Литмир - Электронная Библиотека

И все же Цезарь беспокоил меня. Вдруг он начал хиреть на глазах. Я уже вынырнул на поверхность и, вспоминая самые любопытные случаи из первого моего полувека, вновь поверил в свою правду и доверился ей. Ел я жадно, переваривал превосходно, без одышки отбарабанивал с утра свои пятьдесят приседаний. А Цезарь к концу второй недели уже страдал от бессонницы, потерял аппетит, и наконец, заболел мучительным бронхитом со страшными приступами кашля. Однако врач обложил его вшивым ипохондриком, и Цезарь возвратился в камеру, не получив даже и таблетки для успокоения кашля и страха.

С того дня между нами все пошло вкось и вкривь. По ночам меня будил его кашель. Я слышал, как он хнычет в страхе перед болезнью, как проклинает мой здоровый сон и скотское равнодушие. Однажды ночью он бросился на меня с кулаками:

— Не храпи! — орал он. — Перестань храпеть, сукин ты сын, перестань!
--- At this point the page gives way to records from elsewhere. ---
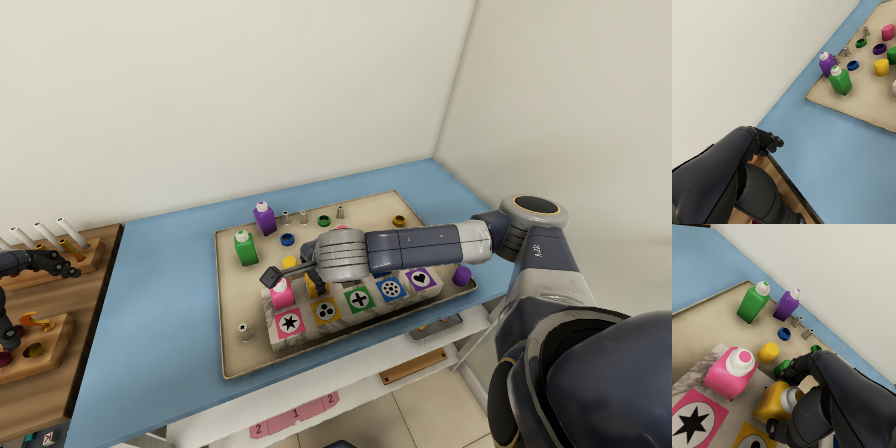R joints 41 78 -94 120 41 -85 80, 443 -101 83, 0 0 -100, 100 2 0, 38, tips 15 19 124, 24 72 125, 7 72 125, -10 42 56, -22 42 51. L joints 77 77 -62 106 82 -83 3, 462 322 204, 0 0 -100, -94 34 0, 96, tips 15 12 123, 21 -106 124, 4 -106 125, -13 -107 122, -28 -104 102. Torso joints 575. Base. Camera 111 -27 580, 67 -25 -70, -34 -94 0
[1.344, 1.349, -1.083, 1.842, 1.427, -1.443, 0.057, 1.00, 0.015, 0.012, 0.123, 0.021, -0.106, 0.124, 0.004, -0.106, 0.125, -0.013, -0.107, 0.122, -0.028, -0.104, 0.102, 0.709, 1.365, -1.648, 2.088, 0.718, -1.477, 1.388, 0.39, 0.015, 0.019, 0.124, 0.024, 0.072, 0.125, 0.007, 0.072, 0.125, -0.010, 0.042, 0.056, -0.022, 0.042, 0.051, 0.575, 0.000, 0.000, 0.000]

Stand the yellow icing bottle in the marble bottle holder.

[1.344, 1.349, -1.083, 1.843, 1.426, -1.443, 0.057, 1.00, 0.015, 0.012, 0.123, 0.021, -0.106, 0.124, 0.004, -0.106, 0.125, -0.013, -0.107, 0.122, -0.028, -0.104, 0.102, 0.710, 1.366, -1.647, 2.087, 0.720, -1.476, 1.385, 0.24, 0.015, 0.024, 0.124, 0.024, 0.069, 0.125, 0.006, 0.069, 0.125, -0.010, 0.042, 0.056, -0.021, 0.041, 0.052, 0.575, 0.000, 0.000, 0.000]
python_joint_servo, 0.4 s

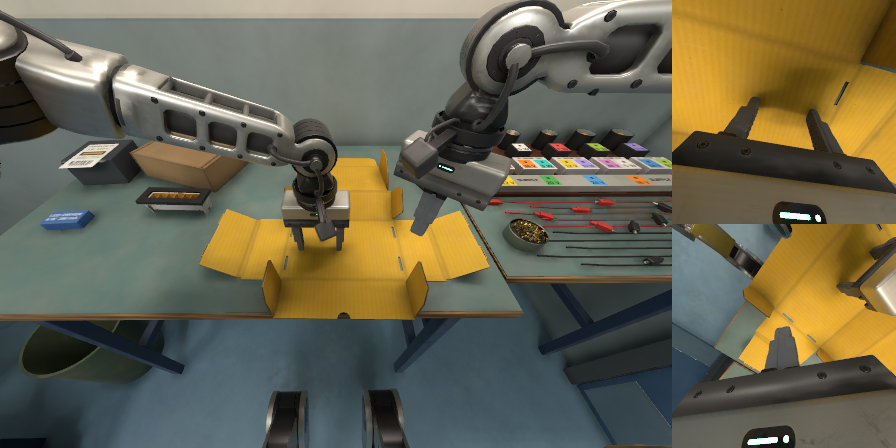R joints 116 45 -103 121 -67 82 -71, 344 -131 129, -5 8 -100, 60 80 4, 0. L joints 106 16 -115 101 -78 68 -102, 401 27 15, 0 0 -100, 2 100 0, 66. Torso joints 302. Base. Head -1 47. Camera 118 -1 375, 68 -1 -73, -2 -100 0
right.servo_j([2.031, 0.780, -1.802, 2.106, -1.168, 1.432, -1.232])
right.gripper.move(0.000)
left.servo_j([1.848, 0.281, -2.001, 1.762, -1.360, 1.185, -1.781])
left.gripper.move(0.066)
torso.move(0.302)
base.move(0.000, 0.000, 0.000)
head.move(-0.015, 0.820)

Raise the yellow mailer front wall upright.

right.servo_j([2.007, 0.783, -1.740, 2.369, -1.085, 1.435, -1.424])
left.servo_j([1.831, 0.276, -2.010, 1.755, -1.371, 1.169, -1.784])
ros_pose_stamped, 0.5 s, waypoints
Я предельно вежливо извинился перед ним. Однако это мало что могло изменить. В Цезаре проснулась зависть, и зависть эта стала вырываться наружу, перерастать в ненависть. Я не хотел этого, но был бессилен. Чтобы поразвлечь и потешить его, я принялся выковыривать из памяти самые презабавные истории, довольно детально расписывал достоинства некоторых знакомых женщин. На день-два он оживился. Слишком поздно я спохватился, что женщин было у него очень мало и что ни одну он не сумел полюбить по-настоящему, так, чтобы на всю жизнь врезалась в память. Не желая того, своими историями я окончательно выбил его из колеи. Я переменил тему, бабьим прелестям предпочтя Принстон, где с весны до осени сорок пятого года я работал помощником садовника в Институте физики, медленно, но верно поправляясь от ран, полученных в последнем моем военном рейсе. Я попал туда по протекции старшего офицера, брат которого работал в администрации института, и рассказывал я Цезарю не о своих ничтожных хлопотах, о цветочках и газонах, а о профессоре Альберте Эйнштейне, жившем и работавшем в те годы в Принстоне. Я знал, кто он, однако совершенно не понимал, почему его считают величайшим ученым нашего времени.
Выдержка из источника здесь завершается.